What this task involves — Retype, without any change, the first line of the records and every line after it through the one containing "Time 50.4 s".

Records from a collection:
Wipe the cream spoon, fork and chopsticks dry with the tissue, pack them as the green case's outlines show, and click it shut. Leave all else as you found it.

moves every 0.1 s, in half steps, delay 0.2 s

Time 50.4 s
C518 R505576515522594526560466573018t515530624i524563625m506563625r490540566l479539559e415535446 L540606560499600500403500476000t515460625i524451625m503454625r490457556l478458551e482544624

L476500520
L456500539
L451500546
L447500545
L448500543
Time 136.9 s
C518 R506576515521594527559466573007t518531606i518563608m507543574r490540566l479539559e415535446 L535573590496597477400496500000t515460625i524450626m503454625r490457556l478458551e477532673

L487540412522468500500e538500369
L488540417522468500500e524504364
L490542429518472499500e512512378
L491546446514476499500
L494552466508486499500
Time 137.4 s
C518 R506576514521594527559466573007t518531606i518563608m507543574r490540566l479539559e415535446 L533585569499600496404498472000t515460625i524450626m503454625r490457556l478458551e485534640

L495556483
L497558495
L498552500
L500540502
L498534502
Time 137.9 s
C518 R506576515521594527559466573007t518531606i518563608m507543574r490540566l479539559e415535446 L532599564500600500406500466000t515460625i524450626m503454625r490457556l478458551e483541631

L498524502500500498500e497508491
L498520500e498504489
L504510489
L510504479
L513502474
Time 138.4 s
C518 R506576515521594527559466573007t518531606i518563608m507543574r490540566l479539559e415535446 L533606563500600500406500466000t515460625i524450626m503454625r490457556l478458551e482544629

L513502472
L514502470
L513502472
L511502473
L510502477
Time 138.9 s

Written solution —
Wipe the cream spoon, fork and chopsticks dry with the tissue, pack them as the green case's outlines show, and click it shut. Leave all else as you found it.

moves every 0.1 s, in half steps, delay 0.2 s

Time 50.4 s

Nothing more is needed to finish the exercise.